5. A power supply capacity enhancement system for urban rail traction power supply system, characterized in that, include: The acquisition module is used to acquire data on the incoming power of the traction substation, train speed, train power, and train position information of the urban rail traction power supply system. The preprocessing module is used to fill in missing values ​​and remove outliers from the collected data; The module is used to build a simulation model of the urban rail traction power supply system, including the converter units, step-down substations, DC traction network, and trains in the traction substations; the mechanism-driven simulation model of the urban rail traction power supply system includes an equivalent model of the actual topology and basic model simulation algorithms; the equivalent topology model includes the connection information between the traction substations, step-down substations, and traction network; the basic model simulation algorithms include train traction calculation and DC power flow calculation algorithms, with the simulation step size set to 1 second and the simulation period being a fixed time period that can be arbitrarily set; The prediction module is used to predict the peak power of the traction substation from the present to a fixed time period in the future based on a pre-trained prediction model. Here, the state is defined as the current set of key parameters of the system; the continuous action space is defined as the adjustment amount of relevant parameters of the converter unit of the traction substation; the reward is designed with a composite reward function according to different objectives, where the penalty is based on the number of traction substations exceeding the limit, and the more the number, the greater the penalty.
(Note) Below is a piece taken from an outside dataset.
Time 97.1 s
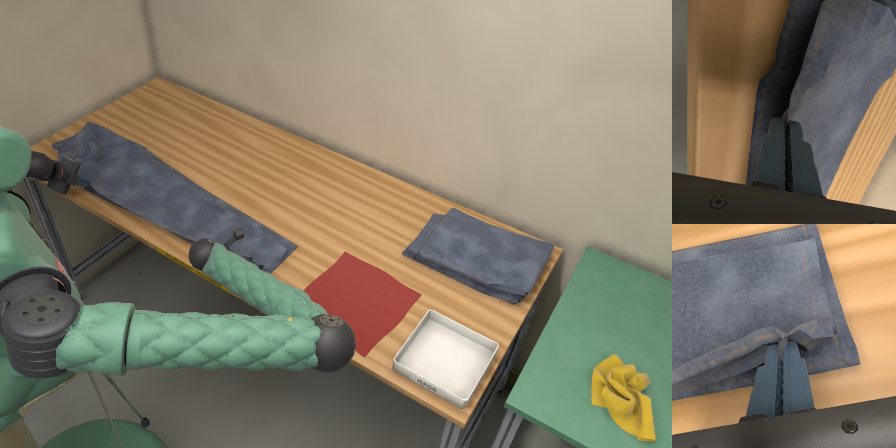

The control module is used to control parameters based on the framework of "prediction-control-re-prediction-re-control"; The control module is used to generate control commands from the optimal parameters to regulate the converter.

6. A non-transitory computer-readable storage medium, characterized in that, The non-transitory computer-readable storage medium is used to store computer instructions, which, when executed by a processor, implement the method for improving the power supply capacity of the urban rail traction power supply system as described in any one of claims 1-4.
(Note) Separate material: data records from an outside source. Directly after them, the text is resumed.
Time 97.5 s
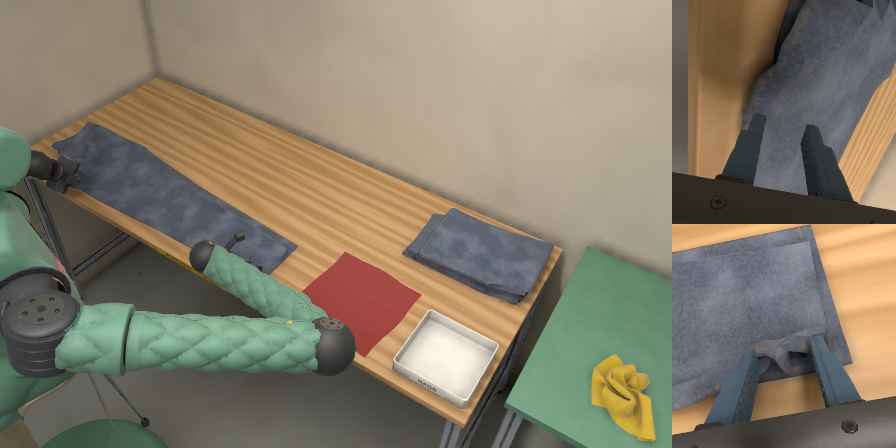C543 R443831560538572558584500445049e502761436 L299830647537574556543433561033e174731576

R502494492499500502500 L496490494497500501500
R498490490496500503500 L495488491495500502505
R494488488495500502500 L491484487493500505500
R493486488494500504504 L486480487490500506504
7. A computer device, characterized in that, The system includes a memory and a processor, which communicate with each other. The memory stores program instructions that can be executed by the processor, and the processor calls the program instructions to execute the method for improving the power supply capacity of the urban rail traction power supply system as described in any one of claims 1-4.

8. An electronic device, characterized in that, include: The device includes a processor, a memory, and a computer program; wherein the processor is connected to the memory, and the computer program is stored in the memory. When the electronic device is running, the processor executes the computer program stored in the memory to cause the electronic device to execute instructions for implementing the method for improving the power supply capacity of the urban rail traction power supply system as described in any one of claims 1-4.